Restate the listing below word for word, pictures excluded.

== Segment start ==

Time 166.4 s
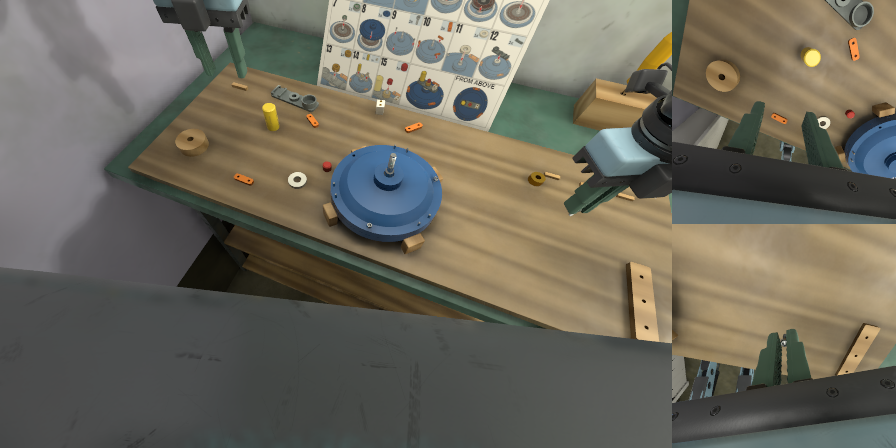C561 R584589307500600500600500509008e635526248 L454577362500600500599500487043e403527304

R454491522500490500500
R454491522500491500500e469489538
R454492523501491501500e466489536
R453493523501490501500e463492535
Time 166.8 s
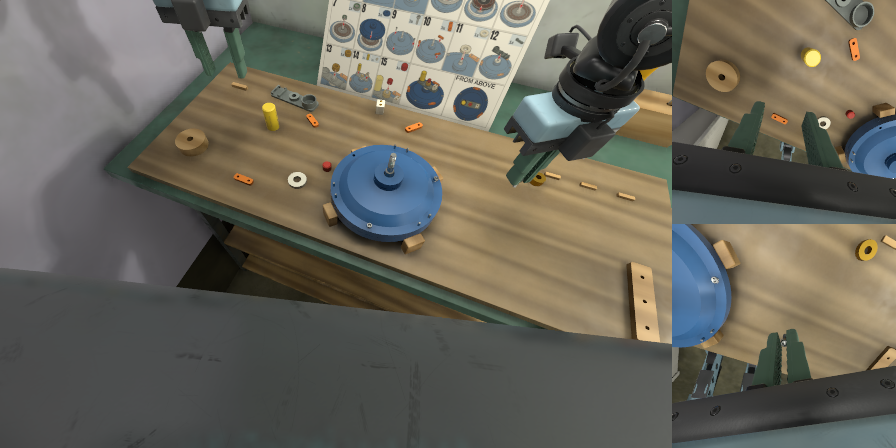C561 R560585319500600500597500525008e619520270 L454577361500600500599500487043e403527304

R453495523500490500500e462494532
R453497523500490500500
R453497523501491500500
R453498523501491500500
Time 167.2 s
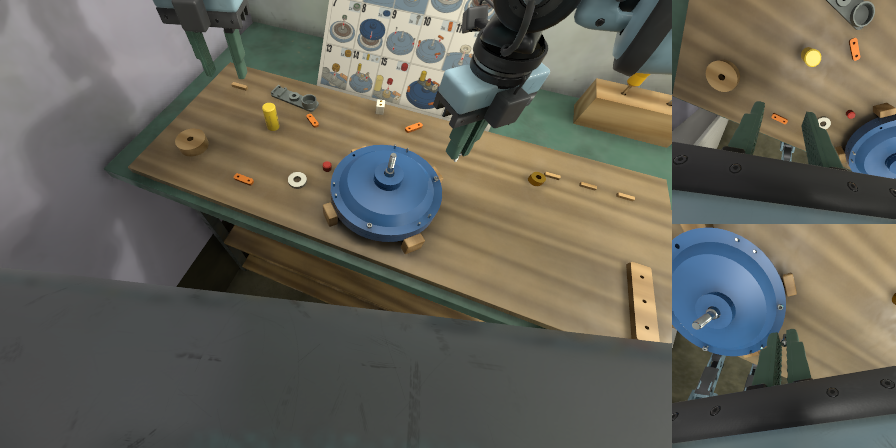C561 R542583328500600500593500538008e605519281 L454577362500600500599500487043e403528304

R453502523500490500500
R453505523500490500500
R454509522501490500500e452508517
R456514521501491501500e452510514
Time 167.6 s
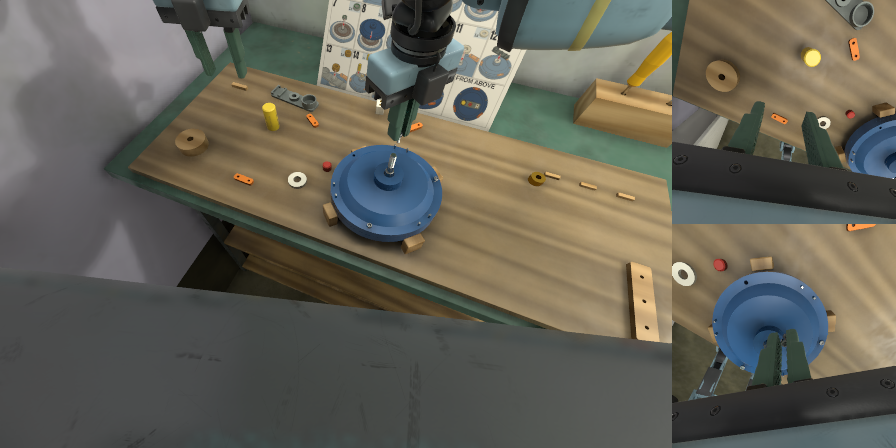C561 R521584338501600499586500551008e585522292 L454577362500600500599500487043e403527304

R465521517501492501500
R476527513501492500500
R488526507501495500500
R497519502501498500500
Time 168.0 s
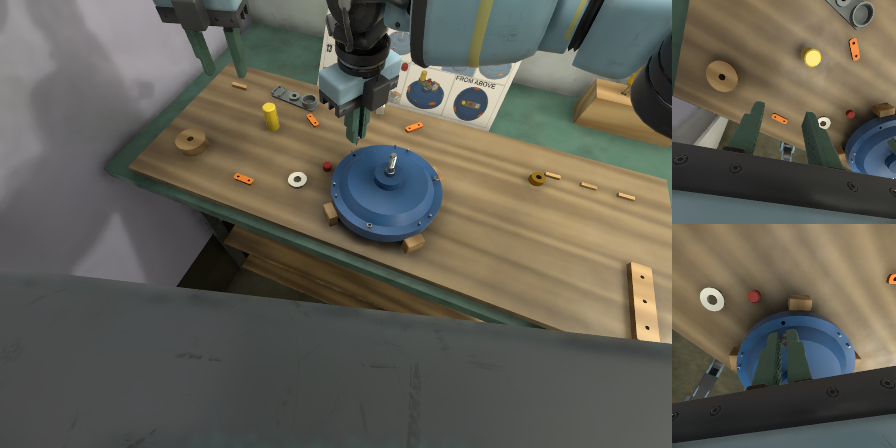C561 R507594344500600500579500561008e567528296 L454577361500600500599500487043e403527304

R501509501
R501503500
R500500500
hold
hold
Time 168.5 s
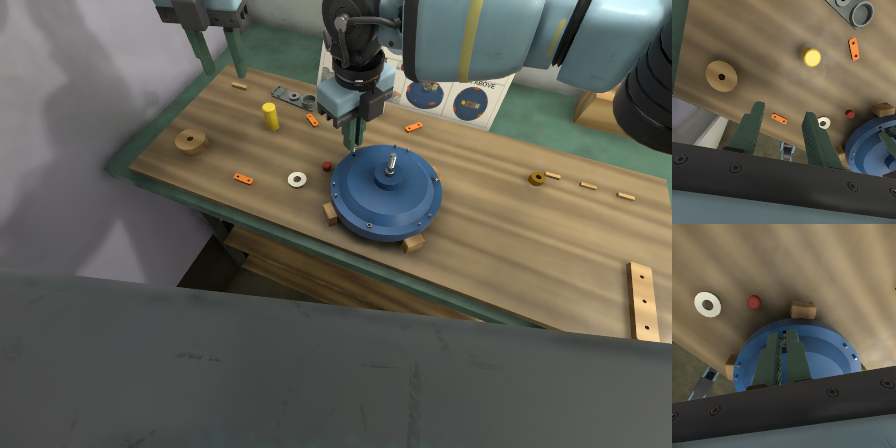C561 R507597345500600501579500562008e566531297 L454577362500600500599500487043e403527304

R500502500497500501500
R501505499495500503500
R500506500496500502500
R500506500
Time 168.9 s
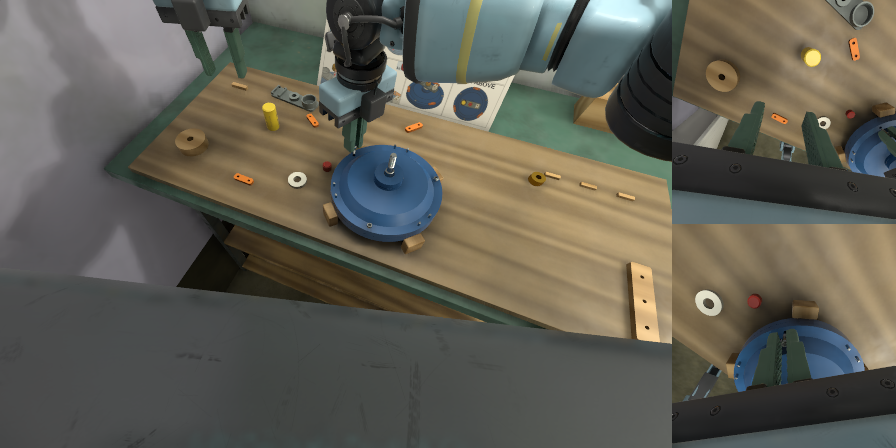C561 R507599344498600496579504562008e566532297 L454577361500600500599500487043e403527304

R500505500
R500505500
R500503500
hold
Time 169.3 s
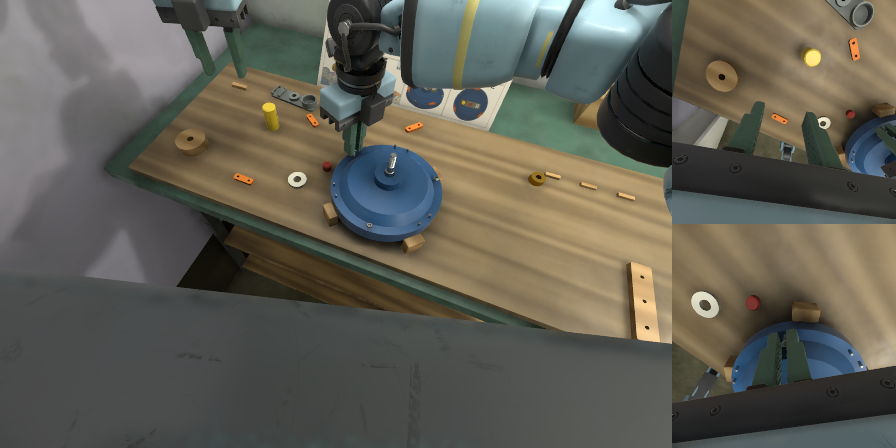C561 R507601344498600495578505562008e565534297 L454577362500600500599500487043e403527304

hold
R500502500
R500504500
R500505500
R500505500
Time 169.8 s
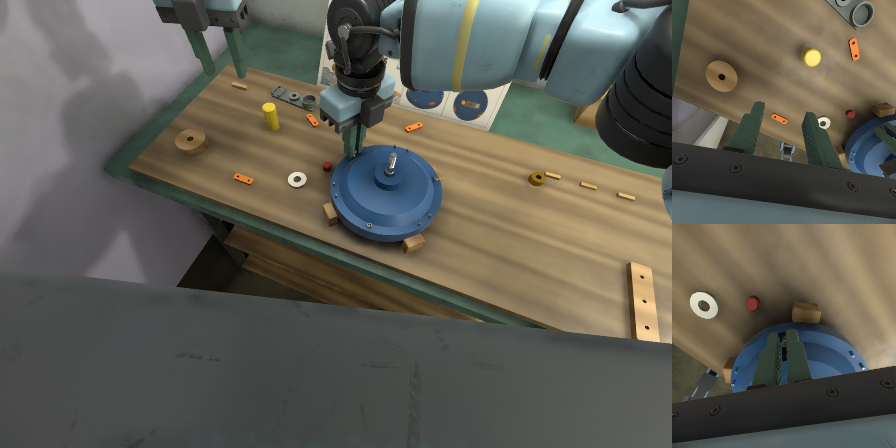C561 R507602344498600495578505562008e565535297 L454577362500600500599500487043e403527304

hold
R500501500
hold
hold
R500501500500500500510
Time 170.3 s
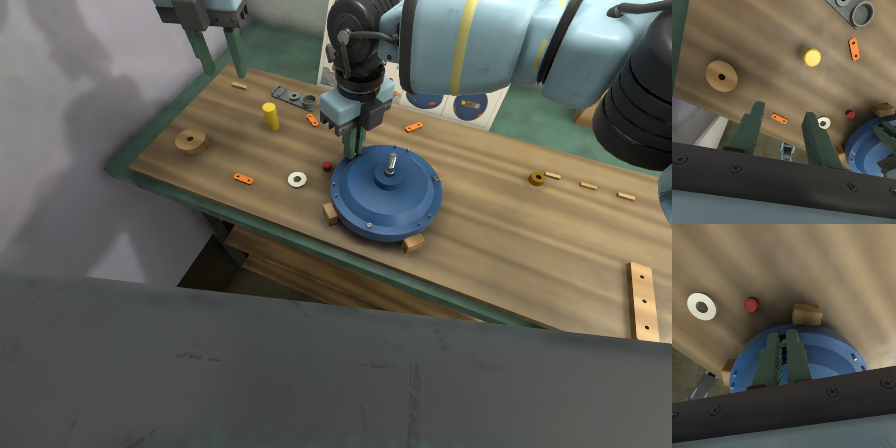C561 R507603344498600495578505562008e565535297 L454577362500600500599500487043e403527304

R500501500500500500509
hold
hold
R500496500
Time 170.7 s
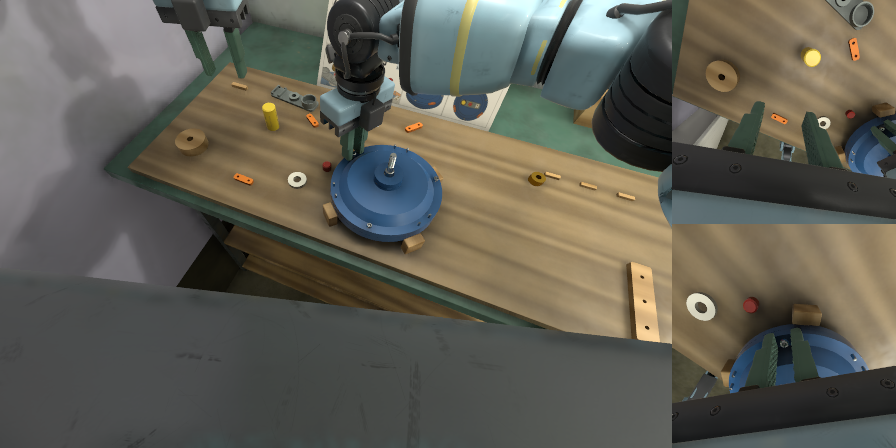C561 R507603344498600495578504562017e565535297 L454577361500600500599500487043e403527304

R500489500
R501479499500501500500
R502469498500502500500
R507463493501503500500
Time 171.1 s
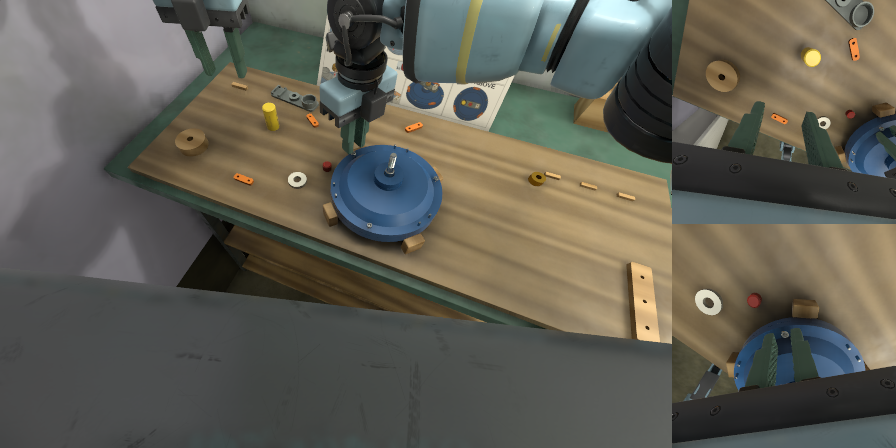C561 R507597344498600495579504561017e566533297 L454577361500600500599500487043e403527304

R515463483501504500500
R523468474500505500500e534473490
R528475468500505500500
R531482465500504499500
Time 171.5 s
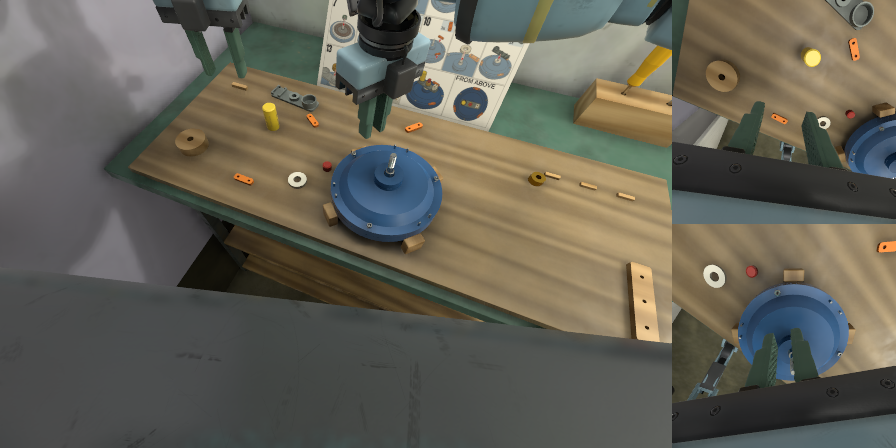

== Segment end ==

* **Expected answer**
Time 166.4 s
C561 R584589307500600500600500509008e635526248 L454577362500600500599500487043e403527304

R454491522500490500500
R454491522500491500500e469489538
R454492523501491501500e466489536
R453493523501490501500e463492535
Time 166.8 s
C561 R560585319500600500597500525008e619520270 L454577361500600500599500487043e403527304

R453495523500490500500e462494532
R453497523500490500500
R453497523501491500500
R453498523501491500500
Time 167.2 s
C561 R542583328500600500593500538008e605519281 L454577362500600500599500487043e403528304

R453502523500490500500
R453505523500490500500
R454509522501490500500e452508517
R456514521501491501500e452510514
Time 167.6 s
C561 R521584338501600499586500551008e585522292 L454577362500600500599500487043e403527304

R465521517501492501500
R476527513501492500500
R488526507501495500500
R497519502501498500500
Time 168.0 s
C561 R507594344500600500579500561008e567528296 L454577361500600500599500487043e403527304

R501509501
R501503500
R500500500
hold
hold
Time 168.5 s
C561 R507597345500600501579500562008e566531297 L454577362500600500599500487043e403527304

R500502500497500501500
R501505499495500503500
R500506500496500502500
R500506500
Time 168.9 s
C561 R507599344498600496579504562008e566532297 L454577361500600500599500487043e403527304

R500505500
R500505500
R500503500
hold
Time 169.3 s
C561 R507601344498600495578505562008e565534297 L454577362500600500599500487043e403527304

hold
R500502500
R500504500
R500505500
R500505500
Time 169.8 s
C561 R507602344498600495578505562008e565535297 L454577362500600500599500487043e403527304

hold
R500501500
hold
hold
R500501500500500500510
Time 170.3 s
C561 R507603344498600495578505562008e565535297 L454577362500600500599500487043e403527304

R500501500500500500509
hold
hold
R500496500
Time 170.7 s
C561 R507603344498600495578504562017e565535297 L454577361500600500599500487043e403527304

R500489500
R501479499500501500500
R502469498500502500500
R507463493501503500500
Time 171.1 s
C561 R507597344498600495579504561017e566533297 L454577361500600500599500487043e403527304

R515463483501504500500
R523468474500505500500e534473490
R528475468500505500500
R531482465500504499500
Time 171.5 s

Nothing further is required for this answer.